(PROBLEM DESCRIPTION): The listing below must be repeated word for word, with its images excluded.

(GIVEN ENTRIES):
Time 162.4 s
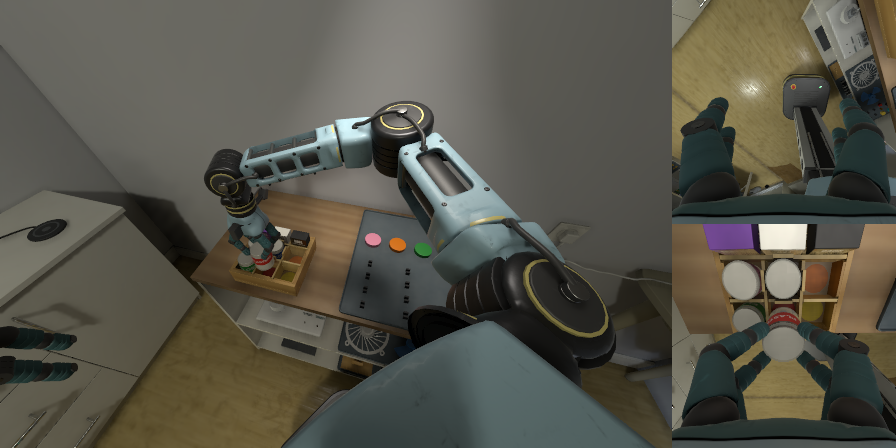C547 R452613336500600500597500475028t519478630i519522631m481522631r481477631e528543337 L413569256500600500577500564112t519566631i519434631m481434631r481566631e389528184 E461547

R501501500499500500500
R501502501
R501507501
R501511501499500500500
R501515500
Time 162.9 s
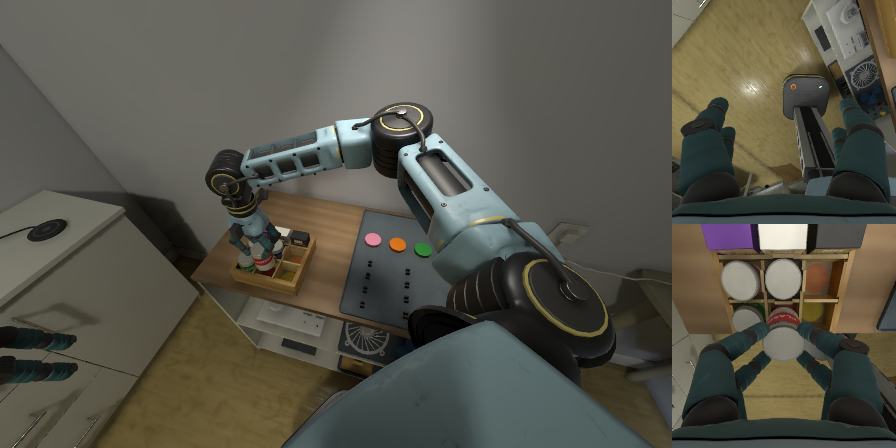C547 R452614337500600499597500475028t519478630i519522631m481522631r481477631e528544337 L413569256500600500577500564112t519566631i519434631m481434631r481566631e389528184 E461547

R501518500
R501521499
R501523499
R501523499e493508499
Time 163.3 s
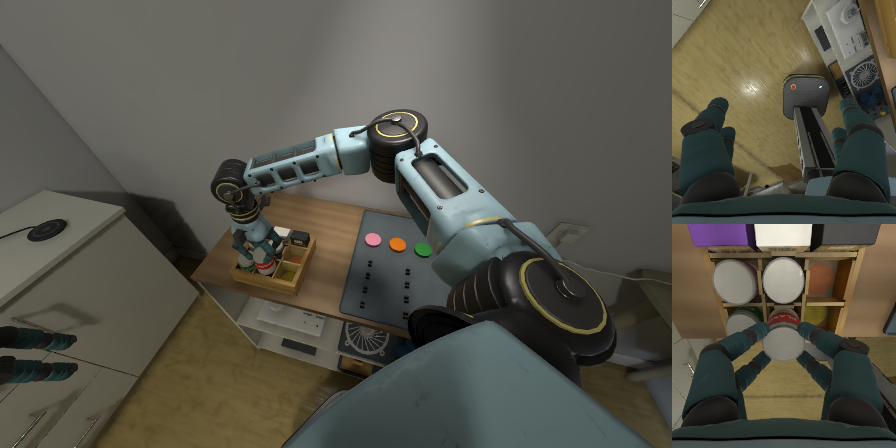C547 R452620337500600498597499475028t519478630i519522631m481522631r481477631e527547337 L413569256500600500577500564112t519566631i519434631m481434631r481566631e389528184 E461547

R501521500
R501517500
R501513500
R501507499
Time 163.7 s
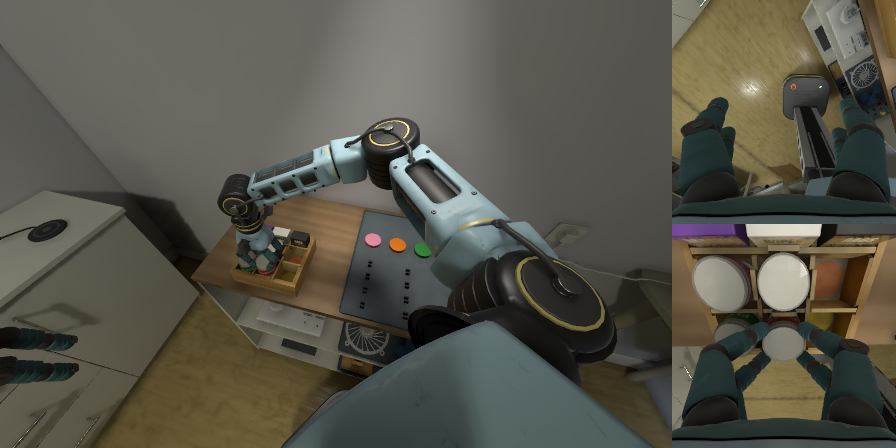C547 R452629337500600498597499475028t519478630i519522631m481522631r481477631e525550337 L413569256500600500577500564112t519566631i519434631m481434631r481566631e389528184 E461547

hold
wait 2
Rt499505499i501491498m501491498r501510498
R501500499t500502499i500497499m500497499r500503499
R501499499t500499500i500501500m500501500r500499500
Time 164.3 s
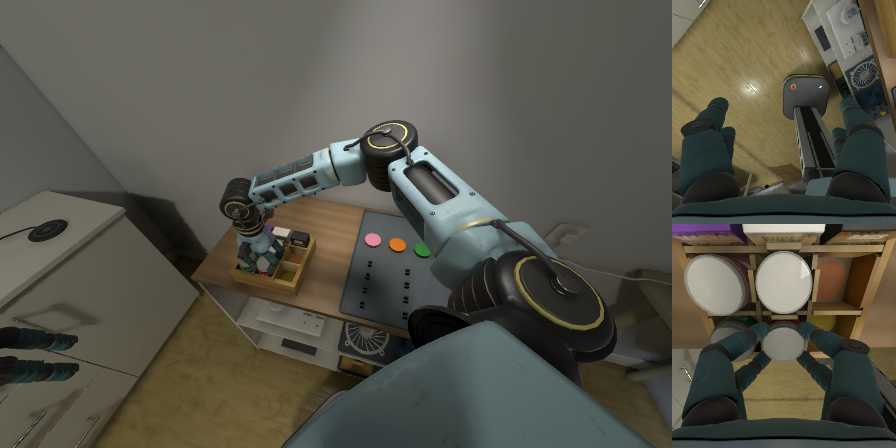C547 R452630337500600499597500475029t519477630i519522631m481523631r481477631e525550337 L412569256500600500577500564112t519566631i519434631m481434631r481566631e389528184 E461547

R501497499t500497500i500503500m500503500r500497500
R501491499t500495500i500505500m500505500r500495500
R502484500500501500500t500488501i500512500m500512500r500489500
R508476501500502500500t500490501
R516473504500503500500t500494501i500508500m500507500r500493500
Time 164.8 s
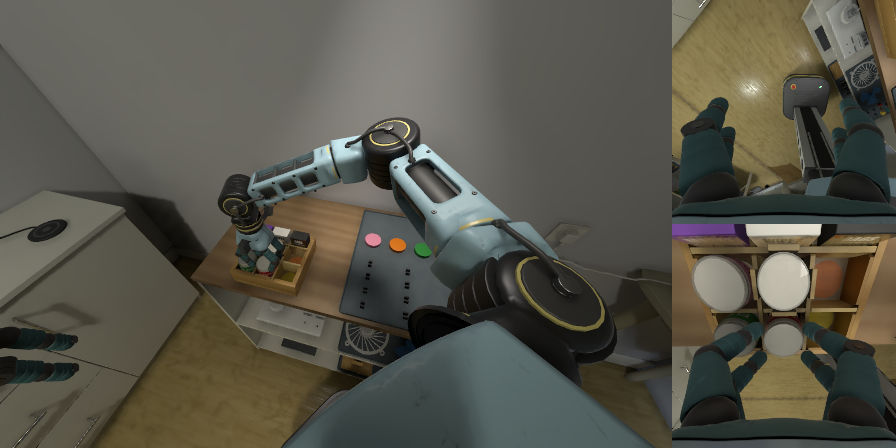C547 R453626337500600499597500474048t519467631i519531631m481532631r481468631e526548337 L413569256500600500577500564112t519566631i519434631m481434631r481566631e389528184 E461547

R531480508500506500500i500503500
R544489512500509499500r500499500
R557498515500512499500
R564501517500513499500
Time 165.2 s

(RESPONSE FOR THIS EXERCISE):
Time 162.4 s
C547 R452613336500600500597500475028t519478630i519522631m481522631r481477631e528543337 L413569256500600500577500564112t519566631i519434631m481434631r481566631e389528184 E461547

R501501500499500500500
R501502501
R501507501
R501511501499500500500
R501515500
Time 162.9 s
C547 R452614337500600499597500475028t519478630i519522631m481522631r481477631e528544337 L413569256500600500577500564112t519566631i519434631m481434631r481566631e389528184 E461547

R501518500
R501521499
R501523499
R501523499e493508499
Time 163.3 s
C547 R452620337500600498597499475028t519478630i519522631m481522631r481477631e527547337 L413569256500600500577500564112t519566631i519434631m481434631r481566631e389528184 E461547

R501521500
R501517500
R501513500
R501507499
Time 163.7 s
C547 R452629337500600498597499475028t519478630i519522631m481522631r481477631e525550337 L413569256500600500577500564112t519566631i519434631m481434631r481566631e389528184 E461547

hold
wait 2
Rt499505499i501491498m501491498r501510498
R501500499t500502499i500497499m500497499r500503499
R501499499t500499500i500501500m500501500r500499500
Time 164.3 s
C547 R452630337500600499597500475029t519477630i519522631m481523631r481477631e525550337 L412569256500600500577500564112t519566631i519434631m481434631r481566631e389528184 E461547

R501497499t500497500i500503500m500503500r500497500
R501491499t500495500i500505500m500505500r500495500
R502484500500501500500t500488501i500512500m500512500r500489500
R508476501500502500500t500490501
R516473504500503500500t500494501i500508500m500507500r500493500
Time 164.8 s
C547 R453626337500600499597500474048t519467631i519531631m481532631r481468631e526548337 L413569256500600500577500564112t519566631i519434631m481434631r481566631e389528184 E461547

R531480508500506500500i500503500
R544489512500509499500r500499500
R557498515500512499500
R564501517500513499500
Time 165.2 s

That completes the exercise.